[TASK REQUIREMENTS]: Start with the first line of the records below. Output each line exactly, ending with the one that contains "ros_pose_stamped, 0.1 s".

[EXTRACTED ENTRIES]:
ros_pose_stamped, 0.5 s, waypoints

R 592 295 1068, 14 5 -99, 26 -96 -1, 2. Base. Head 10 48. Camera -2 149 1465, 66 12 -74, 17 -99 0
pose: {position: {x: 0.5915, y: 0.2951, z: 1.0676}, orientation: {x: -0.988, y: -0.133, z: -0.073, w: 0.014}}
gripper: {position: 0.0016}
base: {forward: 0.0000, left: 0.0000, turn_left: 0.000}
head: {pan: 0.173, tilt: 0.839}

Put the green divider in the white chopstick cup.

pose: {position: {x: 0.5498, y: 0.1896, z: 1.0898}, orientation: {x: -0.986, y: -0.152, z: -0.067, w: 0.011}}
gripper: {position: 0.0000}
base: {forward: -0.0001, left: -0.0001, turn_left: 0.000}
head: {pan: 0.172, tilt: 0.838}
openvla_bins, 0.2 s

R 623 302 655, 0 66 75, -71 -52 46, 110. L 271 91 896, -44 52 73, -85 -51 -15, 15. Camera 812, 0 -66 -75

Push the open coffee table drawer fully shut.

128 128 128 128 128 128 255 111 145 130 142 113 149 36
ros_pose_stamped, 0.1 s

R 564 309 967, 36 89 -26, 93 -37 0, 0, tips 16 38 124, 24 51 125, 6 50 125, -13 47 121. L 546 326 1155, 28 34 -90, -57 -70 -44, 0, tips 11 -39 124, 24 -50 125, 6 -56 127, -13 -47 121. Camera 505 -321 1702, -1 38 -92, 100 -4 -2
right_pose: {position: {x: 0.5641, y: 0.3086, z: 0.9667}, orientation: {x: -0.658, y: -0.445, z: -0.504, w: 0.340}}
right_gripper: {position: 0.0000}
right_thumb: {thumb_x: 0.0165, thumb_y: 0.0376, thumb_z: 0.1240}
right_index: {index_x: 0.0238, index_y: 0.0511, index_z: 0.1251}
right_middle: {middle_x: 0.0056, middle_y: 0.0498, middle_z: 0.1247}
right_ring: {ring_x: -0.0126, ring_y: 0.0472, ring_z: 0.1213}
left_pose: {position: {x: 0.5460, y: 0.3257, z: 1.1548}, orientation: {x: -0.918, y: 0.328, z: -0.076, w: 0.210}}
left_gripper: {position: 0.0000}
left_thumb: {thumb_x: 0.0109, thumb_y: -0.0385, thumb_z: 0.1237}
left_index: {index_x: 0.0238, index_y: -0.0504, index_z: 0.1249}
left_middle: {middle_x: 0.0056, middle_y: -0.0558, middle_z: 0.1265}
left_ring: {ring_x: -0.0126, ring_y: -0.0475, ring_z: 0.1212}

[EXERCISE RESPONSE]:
ros_pose_stamped, 0.5 s, waypoints

R 592 295 1068, 14 5 -99, 26 -96 -1, 2. Base. Head 10 48. Camera -2 149 1465, 66 12 -74, 17 -99 0
pose: {position: {x: 0.5915, y: 0.2951, z: 1.0676}, orientation: {x: -0.988, y: -0.133, z: -0.073, w: 0.014}}
gripper: {position: 0.0016}
base: {forward: 0.0000, left: 0.0000, turn_left: 0.000}
head: {pan: 0.173, tilt: 0.839}

Put the green divider in the white chopstick cup.

pose: {position: {x: 0.5498, y: 0.1896, z: 1.0898}, orientation: {x: -0.986, y: -0.152, z: -0.067, w: 0.011}}
gripper: {position: 0.0000}
base: {forward: -0.0001, left: -0.0001, turn_left: 0.000}
head: {pan: 0.172, tilt: 0.838}
openvla_bins, 0.2 s

R 623 302 655, 0 66 75, -71 -52 46, 110. L 271 91 896, -44 52 73, -85 -51 -15, 15. Camera 812, 0 -66 -75

Push the open coffee table drawer fully shut.

128 128 128 128 128 128 255 111 145 130 142 113 149 36
ros_pose_stamped, 0.1 s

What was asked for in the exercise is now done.